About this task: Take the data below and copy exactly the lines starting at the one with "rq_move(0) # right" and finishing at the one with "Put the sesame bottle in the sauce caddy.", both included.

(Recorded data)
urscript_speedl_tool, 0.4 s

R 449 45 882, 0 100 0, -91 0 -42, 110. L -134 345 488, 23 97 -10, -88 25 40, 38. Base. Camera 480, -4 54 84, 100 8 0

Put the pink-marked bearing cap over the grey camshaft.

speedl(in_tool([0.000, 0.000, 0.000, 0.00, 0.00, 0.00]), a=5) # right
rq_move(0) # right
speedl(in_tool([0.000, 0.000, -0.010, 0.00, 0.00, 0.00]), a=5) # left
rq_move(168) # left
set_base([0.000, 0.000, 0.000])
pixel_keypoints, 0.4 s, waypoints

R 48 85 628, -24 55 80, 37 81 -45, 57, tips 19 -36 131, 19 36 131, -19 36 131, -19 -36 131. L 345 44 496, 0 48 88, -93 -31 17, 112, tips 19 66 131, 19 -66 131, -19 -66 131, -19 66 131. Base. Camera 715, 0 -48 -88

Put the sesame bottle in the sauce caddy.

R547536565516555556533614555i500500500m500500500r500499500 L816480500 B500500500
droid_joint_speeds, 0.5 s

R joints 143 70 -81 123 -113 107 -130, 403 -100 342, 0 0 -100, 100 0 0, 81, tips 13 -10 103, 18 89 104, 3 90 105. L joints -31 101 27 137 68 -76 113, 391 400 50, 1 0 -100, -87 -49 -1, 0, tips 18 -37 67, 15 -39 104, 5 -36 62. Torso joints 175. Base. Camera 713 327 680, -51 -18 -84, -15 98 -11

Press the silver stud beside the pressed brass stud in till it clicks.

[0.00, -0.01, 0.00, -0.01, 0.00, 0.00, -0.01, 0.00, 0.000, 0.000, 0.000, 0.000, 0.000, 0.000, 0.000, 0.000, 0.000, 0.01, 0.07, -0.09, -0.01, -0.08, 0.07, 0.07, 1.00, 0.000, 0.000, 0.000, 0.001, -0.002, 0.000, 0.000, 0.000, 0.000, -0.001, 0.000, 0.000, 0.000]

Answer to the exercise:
rq_move(0) # right
speedl(in_tool([0.000, 0.000, -0.010, 0.00, 0.00, 0.00]), a=5) # left
rq_move(168) # left
set_base([0.000, 0.000, 0.000])
pixel_keypoints, 0.4 s, waypoints

R 48 85 628, -24 55 80, 37 81 -45, 57, tips 19 -36 131, 19 36 131, -19 36 131, -19 -36 131. L 345 44 496, 0 48 88, -93 -31 17, 112, tips 19 66 131, 19 -66 131, -19 -66 131, -19 66 131. Base. Camera 715, 0 -48 -88

Put the sesame bottle in the sauce caddy.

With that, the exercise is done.